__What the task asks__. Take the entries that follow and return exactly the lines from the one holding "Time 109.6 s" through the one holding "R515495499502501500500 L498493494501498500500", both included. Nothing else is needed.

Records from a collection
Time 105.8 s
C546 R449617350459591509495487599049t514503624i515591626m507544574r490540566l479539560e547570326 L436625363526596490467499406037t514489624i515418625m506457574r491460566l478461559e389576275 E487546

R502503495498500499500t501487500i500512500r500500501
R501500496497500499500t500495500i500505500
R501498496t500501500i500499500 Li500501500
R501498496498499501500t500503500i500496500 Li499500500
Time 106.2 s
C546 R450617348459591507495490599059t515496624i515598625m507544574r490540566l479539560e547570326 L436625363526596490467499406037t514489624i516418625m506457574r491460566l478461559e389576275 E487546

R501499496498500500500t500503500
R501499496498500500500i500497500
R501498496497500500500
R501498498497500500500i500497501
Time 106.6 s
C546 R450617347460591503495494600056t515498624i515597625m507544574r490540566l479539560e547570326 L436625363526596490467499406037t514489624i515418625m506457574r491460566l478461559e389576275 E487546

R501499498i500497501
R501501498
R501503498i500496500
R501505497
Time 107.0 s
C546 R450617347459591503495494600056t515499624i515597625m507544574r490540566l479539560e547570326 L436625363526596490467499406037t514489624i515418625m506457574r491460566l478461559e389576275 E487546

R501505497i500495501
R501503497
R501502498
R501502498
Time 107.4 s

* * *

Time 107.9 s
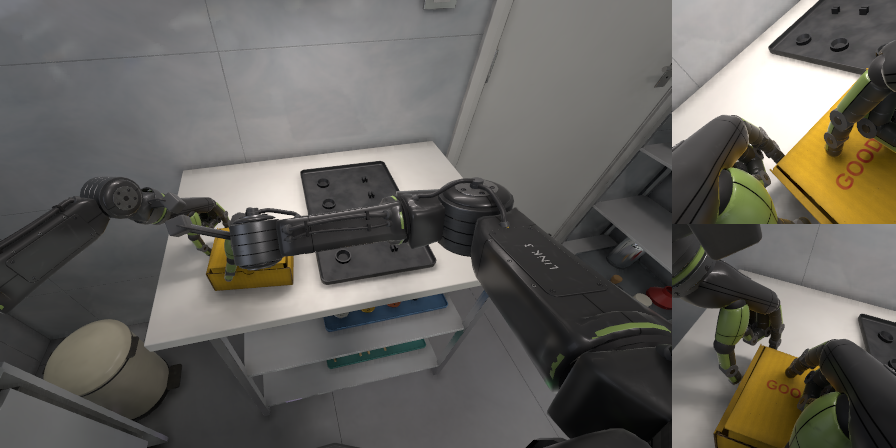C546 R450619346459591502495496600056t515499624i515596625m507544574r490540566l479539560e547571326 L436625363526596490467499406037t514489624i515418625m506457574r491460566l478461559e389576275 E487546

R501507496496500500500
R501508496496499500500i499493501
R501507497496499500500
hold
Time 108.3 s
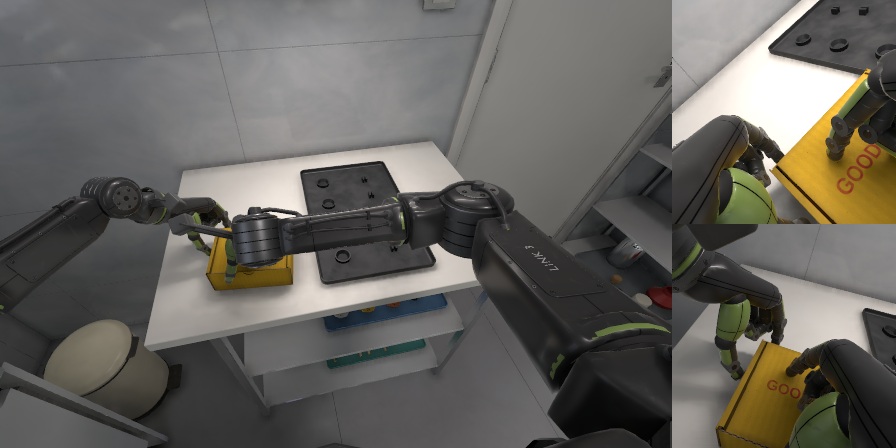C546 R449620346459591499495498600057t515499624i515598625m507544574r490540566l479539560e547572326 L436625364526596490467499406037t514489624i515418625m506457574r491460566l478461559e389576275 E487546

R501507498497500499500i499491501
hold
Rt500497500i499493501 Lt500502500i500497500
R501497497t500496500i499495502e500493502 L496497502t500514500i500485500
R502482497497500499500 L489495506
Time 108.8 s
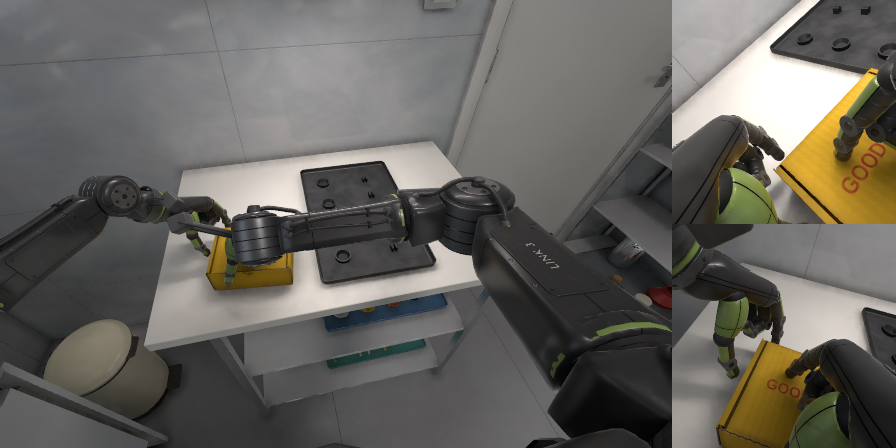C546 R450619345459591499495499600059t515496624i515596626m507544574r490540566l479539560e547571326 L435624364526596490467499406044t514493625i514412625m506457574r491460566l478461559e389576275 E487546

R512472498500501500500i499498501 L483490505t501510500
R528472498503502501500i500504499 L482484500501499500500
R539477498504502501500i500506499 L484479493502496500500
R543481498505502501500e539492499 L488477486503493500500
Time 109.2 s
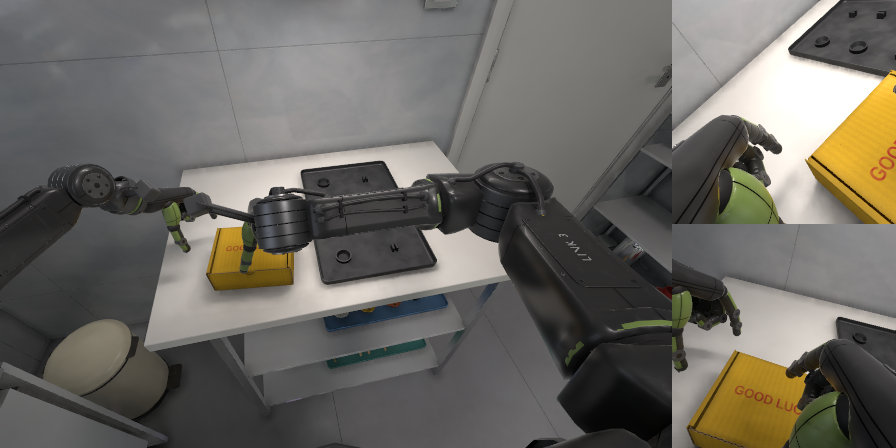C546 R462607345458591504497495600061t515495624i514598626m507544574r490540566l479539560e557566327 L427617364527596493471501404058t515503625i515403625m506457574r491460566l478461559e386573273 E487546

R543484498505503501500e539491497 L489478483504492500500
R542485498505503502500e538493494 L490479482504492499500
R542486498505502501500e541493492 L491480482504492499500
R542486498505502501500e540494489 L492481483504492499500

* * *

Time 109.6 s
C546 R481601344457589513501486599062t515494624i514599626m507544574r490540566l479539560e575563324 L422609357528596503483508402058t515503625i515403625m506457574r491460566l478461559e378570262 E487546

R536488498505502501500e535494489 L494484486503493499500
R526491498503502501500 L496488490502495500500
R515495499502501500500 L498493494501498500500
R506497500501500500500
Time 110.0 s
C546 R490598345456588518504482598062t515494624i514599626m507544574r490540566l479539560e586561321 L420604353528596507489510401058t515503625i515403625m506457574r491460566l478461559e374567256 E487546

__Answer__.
Time 109.6 s
C546 R481601344457589513501486599062t515494624i514599626m507544574r490540566l479539560e575563324 L422609357528596503483508402058t515503625i515403625m506457574r491460566l478461559e378570262 E487546

R536488498505502501500e535494489 L494484486503493499500
R526491498503502501500 L496488490502495500500
R515495499502501500500 L498493494501498500500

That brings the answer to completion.